R&SQL合并记录并去重
====================================================================================
data:
have <- data.frame(ID=paste0("id", c(101, 102, 102, 103, 103, 104, 105, 105)),
info1=c("one", "twoA", "twoB", "threeA", "threeB", "four", "five", "five"),
stringsAsFactors=FALSE)
want <- data.frame(ID=paste0("id", c(101:105)),
info1=c("one", "twoA; twoB", "threeA; threeB", "four", "five"),
stringsAsFactors=FALSE)
====================================================================================
MySQL
SELECT user_id, COUNT(id) AS freq, GROUP_CONCAT(DISTINCT ip SEPARATOR ",") AS ips FROM log_table GROUP BY user_id ORDER BY freq ASC;
====================================================================================
R&SQL
library(sqldf)
sqldf("
SELECT ID,
GROUP_CONCAT(distinct info1) as info1
FROM have
GROUP BY ID")
注:此种情况没能实现更改间隔符,默认为逗号。
====================================================================================
R
--------------------------------------------------------------------------------------------------------------------------------------
require(dplyr)
METHOD1: have %>% group_by(ID) %>% summarise_each(funs(toString(sort(unique(info1)))))
METHOD2: have %>% group_by(ID) %>% summarise(name = toString(sort(unique(info1))))
--------------------------------------------------------------------------------------------------------------------------------------
require(data.table)
METHOD1: setDT(have)[, .(info1 = toString(sort(unique(info1)))), by = ID]

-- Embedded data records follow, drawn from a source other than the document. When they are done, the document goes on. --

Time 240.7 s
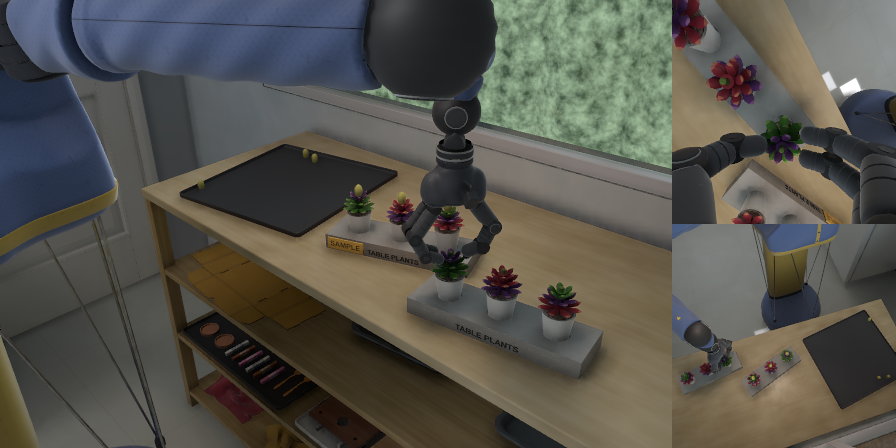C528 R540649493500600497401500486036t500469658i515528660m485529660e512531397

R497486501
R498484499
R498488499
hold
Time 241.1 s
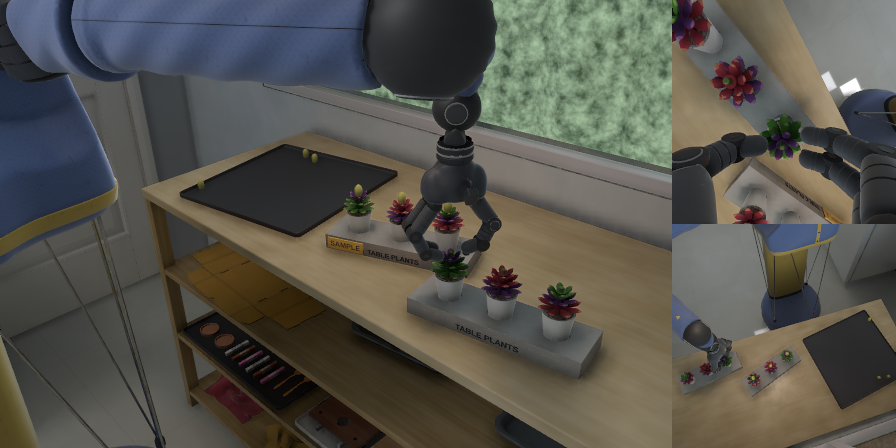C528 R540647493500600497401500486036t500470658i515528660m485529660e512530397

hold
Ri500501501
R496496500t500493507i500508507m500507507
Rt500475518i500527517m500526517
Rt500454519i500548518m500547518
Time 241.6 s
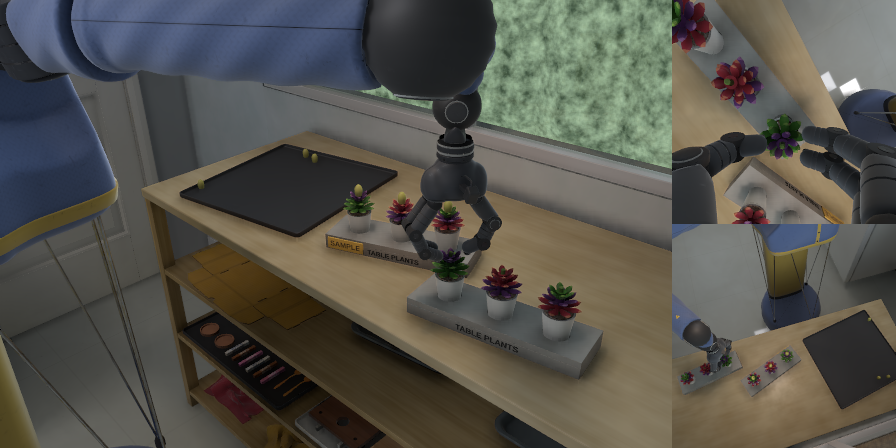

METHOD2: setDT(have)[ , .(info1 = paste(unique(info1), collapse = ",")),by = ID]
注:paste函数作为其他函数的参数时,不能。例如
aggregate(have[,2], by=list(have$ID), paste(unique(info1)), collapse=";") ×
aggregate(have[,2], by=list(have$ID), paste, collapse=";") √
setDT(have)[, lapply(.SD, paste(unique(info1)), collapse = "; "), by = ID] ×
setDT(have)[, lapply(.SD, paste, collapse = "; "), by = ID] √
--------------------------------------------------------------------------------------------------------------------------------------
aggregate(data=have,info1~ID,FUN = function(t) sort(unique(t)))